Pelosi And Hoyer Have Prepared A White Flag And A Dagger For The Backs Of Working Families



Apparently Perdue and Loeffler told McConnell and voters inGeorgia are so furious about the lack on progress on a pandemic relief package that they fear they may both lose their seats-- meaning McConnell would go from majority leader to minority leader. It's only that that's getting him to move a few millimeters in the direction of superficial human decency. Pelosi has long given up on the Democrats' $3.4 trillion plan and will likely accept whatever is thrown her way, probably would have accepted it already if the progressives hadn't raised such a stink.

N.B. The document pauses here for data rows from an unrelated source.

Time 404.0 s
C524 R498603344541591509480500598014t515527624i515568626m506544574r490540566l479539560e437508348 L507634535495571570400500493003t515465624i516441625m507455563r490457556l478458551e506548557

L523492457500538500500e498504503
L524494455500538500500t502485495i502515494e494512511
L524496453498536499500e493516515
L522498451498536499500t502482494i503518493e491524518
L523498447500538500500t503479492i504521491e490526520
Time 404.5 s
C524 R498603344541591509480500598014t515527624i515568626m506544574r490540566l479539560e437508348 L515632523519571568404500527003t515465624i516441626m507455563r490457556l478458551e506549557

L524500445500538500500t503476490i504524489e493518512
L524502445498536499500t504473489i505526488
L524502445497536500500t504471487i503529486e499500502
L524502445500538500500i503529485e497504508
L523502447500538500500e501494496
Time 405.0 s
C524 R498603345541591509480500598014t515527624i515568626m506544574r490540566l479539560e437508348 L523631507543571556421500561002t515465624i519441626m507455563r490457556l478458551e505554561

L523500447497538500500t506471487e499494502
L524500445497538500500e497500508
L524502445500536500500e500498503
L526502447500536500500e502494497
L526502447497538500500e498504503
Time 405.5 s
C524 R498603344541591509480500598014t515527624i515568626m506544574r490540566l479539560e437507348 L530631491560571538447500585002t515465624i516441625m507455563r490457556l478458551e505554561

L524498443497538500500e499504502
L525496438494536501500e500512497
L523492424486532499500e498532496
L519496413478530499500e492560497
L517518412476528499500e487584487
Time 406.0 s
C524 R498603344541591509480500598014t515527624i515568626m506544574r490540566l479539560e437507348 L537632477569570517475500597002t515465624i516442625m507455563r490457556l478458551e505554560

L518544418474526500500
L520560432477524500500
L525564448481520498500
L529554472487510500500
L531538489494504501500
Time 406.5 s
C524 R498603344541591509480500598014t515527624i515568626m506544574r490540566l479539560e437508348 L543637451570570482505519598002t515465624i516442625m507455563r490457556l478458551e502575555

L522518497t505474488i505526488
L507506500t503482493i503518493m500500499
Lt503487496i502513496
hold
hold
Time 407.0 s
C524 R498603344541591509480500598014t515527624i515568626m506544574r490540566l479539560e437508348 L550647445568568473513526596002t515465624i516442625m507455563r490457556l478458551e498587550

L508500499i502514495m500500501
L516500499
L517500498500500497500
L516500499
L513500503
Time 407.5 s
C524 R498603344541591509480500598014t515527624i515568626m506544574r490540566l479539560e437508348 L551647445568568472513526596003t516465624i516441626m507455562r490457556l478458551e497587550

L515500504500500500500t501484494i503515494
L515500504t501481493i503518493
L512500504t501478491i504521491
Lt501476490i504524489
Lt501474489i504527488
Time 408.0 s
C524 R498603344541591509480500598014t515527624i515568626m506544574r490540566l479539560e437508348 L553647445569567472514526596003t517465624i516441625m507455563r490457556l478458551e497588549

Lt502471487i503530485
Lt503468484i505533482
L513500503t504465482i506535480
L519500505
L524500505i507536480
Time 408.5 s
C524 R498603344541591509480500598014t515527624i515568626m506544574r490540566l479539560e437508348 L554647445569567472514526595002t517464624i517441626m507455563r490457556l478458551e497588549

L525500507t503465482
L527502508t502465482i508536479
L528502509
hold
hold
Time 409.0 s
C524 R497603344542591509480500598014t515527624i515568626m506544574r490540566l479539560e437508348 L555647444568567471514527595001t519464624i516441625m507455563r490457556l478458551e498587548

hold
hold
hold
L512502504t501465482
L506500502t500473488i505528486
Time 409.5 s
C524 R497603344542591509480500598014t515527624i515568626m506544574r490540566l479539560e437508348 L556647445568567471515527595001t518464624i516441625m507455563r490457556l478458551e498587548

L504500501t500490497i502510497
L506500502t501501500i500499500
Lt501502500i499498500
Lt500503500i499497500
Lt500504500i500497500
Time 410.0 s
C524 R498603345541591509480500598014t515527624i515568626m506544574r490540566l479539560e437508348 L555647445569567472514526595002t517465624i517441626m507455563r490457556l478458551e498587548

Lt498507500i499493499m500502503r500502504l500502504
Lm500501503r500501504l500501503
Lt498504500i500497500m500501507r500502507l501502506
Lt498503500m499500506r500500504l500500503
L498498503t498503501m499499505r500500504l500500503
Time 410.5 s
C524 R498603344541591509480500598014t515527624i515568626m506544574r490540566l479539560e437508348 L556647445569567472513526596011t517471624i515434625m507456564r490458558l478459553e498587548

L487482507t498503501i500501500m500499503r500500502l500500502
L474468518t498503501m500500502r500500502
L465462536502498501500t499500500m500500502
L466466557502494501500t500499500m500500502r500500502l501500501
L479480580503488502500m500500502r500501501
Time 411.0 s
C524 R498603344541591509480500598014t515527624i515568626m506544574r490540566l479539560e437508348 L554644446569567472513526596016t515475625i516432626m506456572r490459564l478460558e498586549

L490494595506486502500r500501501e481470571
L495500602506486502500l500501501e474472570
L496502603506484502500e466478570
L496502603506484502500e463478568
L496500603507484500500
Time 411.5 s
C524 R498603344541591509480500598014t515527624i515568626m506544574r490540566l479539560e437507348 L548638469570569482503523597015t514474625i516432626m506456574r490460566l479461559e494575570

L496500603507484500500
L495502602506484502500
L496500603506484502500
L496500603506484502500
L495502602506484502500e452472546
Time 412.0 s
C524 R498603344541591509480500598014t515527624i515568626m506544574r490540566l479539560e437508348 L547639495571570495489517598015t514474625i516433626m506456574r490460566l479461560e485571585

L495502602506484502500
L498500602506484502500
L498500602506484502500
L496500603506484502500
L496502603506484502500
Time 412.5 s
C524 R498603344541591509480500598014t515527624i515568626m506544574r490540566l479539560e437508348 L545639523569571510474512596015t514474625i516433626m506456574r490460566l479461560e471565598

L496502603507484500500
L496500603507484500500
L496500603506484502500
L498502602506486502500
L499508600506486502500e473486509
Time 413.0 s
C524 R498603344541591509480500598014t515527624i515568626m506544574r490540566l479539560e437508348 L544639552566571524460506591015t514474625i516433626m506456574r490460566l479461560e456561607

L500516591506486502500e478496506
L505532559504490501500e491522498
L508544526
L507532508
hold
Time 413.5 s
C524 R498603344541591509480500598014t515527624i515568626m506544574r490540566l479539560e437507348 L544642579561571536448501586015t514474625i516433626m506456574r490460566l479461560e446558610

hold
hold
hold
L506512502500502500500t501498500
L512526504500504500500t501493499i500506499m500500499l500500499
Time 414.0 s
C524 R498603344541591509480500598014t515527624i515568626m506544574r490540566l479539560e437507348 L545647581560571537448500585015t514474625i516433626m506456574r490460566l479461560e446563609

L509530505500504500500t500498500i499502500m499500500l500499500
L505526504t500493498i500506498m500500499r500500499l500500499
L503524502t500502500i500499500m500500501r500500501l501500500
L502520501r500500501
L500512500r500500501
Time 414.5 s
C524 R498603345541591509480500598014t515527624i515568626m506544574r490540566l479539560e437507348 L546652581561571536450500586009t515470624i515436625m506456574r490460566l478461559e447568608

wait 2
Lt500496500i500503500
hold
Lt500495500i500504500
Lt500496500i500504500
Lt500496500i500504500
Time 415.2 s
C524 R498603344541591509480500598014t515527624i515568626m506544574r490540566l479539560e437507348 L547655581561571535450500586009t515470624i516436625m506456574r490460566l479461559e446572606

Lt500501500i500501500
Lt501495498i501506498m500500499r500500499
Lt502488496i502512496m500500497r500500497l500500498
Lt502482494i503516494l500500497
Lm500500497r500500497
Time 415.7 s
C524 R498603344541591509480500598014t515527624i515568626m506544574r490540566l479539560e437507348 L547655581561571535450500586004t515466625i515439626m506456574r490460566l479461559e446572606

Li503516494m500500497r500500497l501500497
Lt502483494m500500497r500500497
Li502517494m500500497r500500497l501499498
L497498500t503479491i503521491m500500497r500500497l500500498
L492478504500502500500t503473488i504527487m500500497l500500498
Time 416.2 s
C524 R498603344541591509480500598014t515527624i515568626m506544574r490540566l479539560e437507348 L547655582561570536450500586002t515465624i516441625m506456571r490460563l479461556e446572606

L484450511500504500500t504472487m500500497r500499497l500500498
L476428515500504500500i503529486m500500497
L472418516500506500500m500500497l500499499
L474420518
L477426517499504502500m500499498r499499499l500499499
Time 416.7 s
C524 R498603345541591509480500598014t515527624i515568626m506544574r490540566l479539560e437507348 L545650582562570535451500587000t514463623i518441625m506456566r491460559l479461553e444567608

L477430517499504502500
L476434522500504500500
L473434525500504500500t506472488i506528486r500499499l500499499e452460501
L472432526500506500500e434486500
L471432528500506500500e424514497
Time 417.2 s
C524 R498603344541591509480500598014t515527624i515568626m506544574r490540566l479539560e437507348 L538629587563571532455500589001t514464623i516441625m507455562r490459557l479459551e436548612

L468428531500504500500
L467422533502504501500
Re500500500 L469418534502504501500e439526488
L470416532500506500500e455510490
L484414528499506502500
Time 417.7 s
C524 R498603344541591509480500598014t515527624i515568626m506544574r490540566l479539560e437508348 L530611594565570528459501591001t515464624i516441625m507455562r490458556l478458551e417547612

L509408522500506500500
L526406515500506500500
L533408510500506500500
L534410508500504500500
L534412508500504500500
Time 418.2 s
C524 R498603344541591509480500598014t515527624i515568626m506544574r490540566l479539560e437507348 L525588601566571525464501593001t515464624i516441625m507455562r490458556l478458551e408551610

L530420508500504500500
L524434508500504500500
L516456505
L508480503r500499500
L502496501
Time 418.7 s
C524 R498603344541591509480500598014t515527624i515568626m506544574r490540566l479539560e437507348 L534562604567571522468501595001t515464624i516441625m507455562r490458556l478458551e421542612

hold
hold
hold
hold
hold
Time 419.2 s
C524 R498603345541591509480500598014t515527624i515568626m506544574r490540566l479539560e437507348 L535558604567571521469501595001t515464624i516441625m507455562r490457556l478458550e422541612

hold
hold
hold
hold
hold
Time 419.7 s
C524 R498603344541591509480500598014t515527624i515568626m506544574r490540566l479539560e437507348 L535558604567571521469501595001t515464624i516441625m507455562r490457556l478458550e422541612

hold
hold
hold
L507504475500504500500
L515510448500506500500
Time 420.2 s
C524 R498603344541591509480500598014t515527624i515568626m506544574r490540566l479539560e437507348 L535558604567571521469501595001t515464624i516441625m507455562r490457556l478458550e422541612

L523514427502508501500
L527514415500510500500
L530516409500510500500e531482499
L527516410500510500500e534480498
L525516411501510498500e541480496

Ilhan Omar found 50 members of the House to sign on to a letter she sent the congressional leaders:

We write to convey the indisputable need to including relief checks in the stimulus package currently being negotiated, and to reinforce the call made by countless Americans for continued direct cash payments in the wake of the COVID-19 crisis.
The COVID-19 pandemic has caused major shocks to the U.S. economy and public health system in our modern history. This pandemic has only worsened existing systemic inequities in our society, with low-wage earners, women, and Black and Latino communities disproportionately suffering from the human and economic toll of the virus. Almost half of all households in the United States reported experiencing serious financial concerns such as running out of savings and not having enough money for basic necessities. Direct cash assistance has become a lifeline for the American people.
We have learned from the CARES Act that the Economic Impact Payments (EIPs) saved many families from financial ruin and sheltered the economy as a whole. According to a Census Household Pulse Survey, most respondents used these checks to pay for everyday expenses including food, rents/mortgages, utilities, and other consumer debts. This boost in consumer spending in the second quarter helped to prop up the economy. These cash payments were one of the main reasons why the poverty rate fell in the early months of the pandemic, before beginning to rise again as critical fiscal aid has been depleted or set to expire.
Now that much of the fiscal assistance in the CARES Act has run out, consumer spending is trending downward while COVID-19 cases are spiking across the country. It is clear that we need to provide financial support to those who must stay home, and prevent our most vulnerable populations from being pushed into poverty and homelessness.
This type of cash assistance has already proved to be one of the most effective and most equitable ways to directly support the American people this year. Excluding universal and direct cash relief from the next stimulus will leave behind tens of millions of people who have lost income as well as many struggling individuals who cannot work and those left out of federal support programs. A robust relief package must pair cash assistance programming with increased unemployment insurance (UI), Supplemental Nutrition Assistance Program (SNAP), aid to states and localities, and childcare funding. However, direct payments are one of the quickest ways to bring relief to the most people and must be a priority in the next package to ensure that American families will have the unconditional aid they need to support themselves and their local economies during this perilous time in our nation’s history.
We hope that you will keep in mind this urgent need as you continue to craft a relief package to help struggling Americans as we reach the end of the year. Our constituents are in great need, and we have a duty to deliver the most effective, most direct assistance possible.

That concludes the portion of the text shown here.